Inquietam-me as incertezas levantadas pela minha própria resposta, mas não tenho outra melhor para oferecer: com empatia. Empatia verdadeira, que nada tem a ver com a promovida por life coaches em palestras que deviam ser encaradas com a mesma severidade com que encaramos um assalto, ou por psicólogos de pacotilha que nos tentam convencer que tudo nos é permitido porque somos seres únicos e inigualáveis. A empatia de que precisamos é mesmo a original, aquela ideia radical que nos convida a sentirmos o que o outro sente, de nos colocarmos no seu lugar. A empatia de que precisamos tem um sinónimo: amor.

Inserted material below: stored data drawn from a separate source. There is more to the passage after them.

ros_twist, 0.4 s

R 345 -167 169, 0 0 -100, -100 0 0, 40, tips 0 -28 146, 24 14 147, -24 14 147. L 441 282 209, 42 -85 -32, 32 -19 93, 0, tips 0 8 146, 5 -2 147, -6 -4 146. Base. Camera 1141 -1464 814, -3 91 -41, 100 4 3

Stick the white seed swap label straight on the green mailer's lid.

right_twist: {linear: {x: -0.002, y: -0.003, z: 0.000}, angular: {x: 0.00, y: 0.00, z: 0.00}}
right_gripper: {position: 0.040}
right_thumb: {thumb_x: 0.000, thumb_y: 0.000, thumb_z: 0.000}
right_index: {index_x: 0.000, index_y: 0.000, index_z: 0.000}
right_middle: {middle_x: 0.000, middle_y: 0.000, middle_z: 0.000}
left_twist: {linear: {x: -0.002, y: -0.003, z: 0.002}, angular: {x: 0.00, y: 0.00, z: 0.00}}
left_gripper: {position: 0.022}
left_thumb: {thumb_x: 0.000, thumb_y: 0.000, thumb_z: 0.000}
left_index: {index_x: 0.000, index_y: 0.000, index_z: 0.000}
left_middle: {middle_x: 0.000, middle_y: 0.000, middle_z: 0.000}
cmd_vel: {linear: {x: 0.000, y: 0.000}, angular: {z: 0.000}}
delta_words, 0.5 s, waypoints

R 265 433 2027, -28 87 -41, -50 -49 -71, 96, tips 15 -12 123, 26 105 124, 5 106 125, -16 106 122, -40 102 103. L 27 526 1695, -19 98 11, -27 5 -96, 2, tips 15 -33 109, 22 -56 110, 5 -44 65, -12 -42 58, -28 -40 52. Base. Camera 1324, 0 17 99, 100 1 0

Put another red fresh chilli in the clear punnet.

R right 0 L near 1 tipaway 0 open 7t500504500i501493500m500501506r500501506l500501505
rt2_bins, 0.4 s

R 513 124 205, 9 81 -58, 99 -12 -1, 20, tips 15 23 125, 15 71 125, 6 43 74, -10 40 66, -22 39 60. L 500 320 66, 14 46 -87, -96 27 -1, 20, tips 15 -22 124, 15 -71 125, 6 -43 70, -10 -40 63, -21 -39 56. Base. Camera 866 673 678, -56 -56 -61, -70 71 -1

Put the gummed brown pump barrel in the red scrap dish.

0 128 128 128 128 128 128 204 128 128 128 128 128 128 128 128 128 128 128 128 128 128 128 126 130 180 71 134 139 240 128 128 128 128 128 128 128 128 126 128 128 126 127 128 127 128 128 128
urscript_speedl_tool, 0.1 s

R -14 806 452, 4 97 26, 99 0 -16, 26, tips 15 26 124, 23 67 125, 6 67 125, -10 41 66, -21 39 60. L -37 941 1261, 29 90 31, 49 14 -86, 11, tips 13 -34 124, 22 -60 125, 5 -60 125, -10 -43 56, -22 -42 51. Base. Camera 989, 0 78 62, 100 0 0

Não aquele sentimento (por vezes irritantemente) delicodoce frequentemente associado à palavra, mas o amor enquanto compromisso intransigente com a dignidade e a diversidade humanas. Por mais contraditório que pareça, o amor é o único caminho racional para responder à complexidade dos conflitos sociais. Certamente não é uma panaceia, mas é definitivamente a única luz capaz de indicar um caminho, feito necessariamente de ações concretas
Porque quando nos colocamos nesse sítio necessariamente desconfortável que é o sítio do outro, que exige de nós um esforço de reflexão, de escuta e de transformação, recusamos a indiferença e o medo que nos empurram para dentro das margens estreitas dos preconceitos e normas sociais sufocantes. Amar, portanto, é uma escolha estratégica e lúcida, assente na ideia de que compreender é um ato de coragem. A única escolha capaz de alargar as margens.